Dia merinci, selama periode Januari hingga 17 Mei 2010, kasus DBD terbanyak terjadi pada Maret 2010 yaitu sebanyak 2.560 kasus dan tiga orang diantaranya meninggal dunia. Kasus kedua terbanyak terjadi pada bulan April dengan 2.254 kasus dan sembilan orang diantaranya meninggal dunia. Sedangkan Februari terdapat 1.845 kasus dengan dua orang meninggal dunia, dan Januari terjadi 1.514 kasus dan tidak ada yang meninggal dunia, serta per 17 Mei terdapat 215 kasus dengan satu orang meninggal dunia. “Jadi korban meninggal dunia akibat DBD sepanjang tahun 2010 ini mencapai 15 orang dari 8.388 kasus,” ujarnya. Sementara dari lima wilayah kota administrasi dan satu kabupaten, kasus DBD tertinggi terdapat di Jakarta Timur dengan 2.262 kasus. Disusul Jakarta Selatan 2.143 kasus, Jakarta Utara 1.645 kasus, Jakarta Barat 1.383 kasus, Jakarta Pusat 954 kasus, dan Kepulauan Seribu satu kasus. Namun, jika dilihat dari rata-rata tingkat kasus penyebaran DBD atau insiden rate (IR) DBD, Jakarta Utara menempati peringkat pertama meski jumlah kasus yang terjadi lebih rendah Jakarta Timur dan Jakarta Selatan.

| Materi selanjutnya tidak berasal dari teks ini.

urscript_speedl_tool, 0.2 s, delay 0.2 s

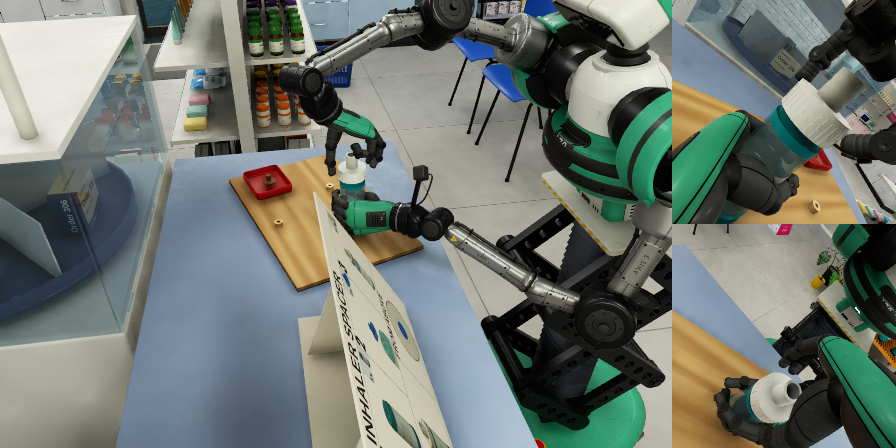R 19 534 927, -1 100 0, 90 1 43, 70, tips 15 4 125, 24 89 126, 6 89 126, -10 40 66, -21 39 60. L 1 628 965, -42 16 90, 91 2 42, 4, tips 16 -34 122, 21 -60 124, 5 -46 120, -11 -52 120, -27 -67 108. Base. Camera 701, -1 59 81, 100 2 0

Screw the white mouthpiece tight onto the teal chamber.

Hingga Mei 2010 rata-rata insiden rate di Jakarta Utara mencapai 112,7 per 100.000 penduduk. Sementara IR DBD Jakarta Pusat mencapai 106,6 per 100.000 penduduk, Jakarta Barat mencapai 112,7 per 100.000 penduduk, Jakarta Selatan mencapi 100,1 per 100.000 penduduk, Jakarta Timur mencapai 93,2 per 100.000 penduduk, dan Kepulauan Seribu mencapai 5,1 per 100.000 penduduk. “IR Jakarta Utara lebih tinggi dari Jakarta Selatan dan Jakarta Timur, dikarenakan jumlah penduduk di Jakarta Utara lebih sedikit dari kedua wilayah tersebut. Itu yang mengakibatkan IR-nya cukup tinggi,” tuturnya. Meski jumlah kasus DBD menurun, namun jumlah kelurahan yang masuk dalam kategori zona merah DBD atau zona rawan DBD masih tergolong banyak. Pada April 2010, jumlah kelurahan yang masuk zona merah DBD mencapai 104 kelurahan dari 267 kelurahan. Rinciannya, Jakarta Pusat sebanyak 27 kelurahan, Jakarta Selatan 25 kelurahan, Jakarta Timur 22 kelurahan, Jakarta Barat 16 kelurahan, dan Jakarta Utara 14 kelurahan. Jumlah kelurahan yang rawan DBD itu juga cenderung naik setiap bulan. Pada Januari, jumlah kelurahan zona merah DBD mencapai 97 kelurahan, Februari 106 kelurahan, dan Maret 103 kelurahan. “Sistem zoning ini merupakan early warning system untuk mendeteksi lebih dini agar penyebaran DBD tidak tinggi. Selain itu juga sebagai pemetaan kasus DBD, sehingga kegiatan PSN dengan pola 3M dan jumantik semakin ditingkatkan di kelurahan zona merah,” ungkapnya.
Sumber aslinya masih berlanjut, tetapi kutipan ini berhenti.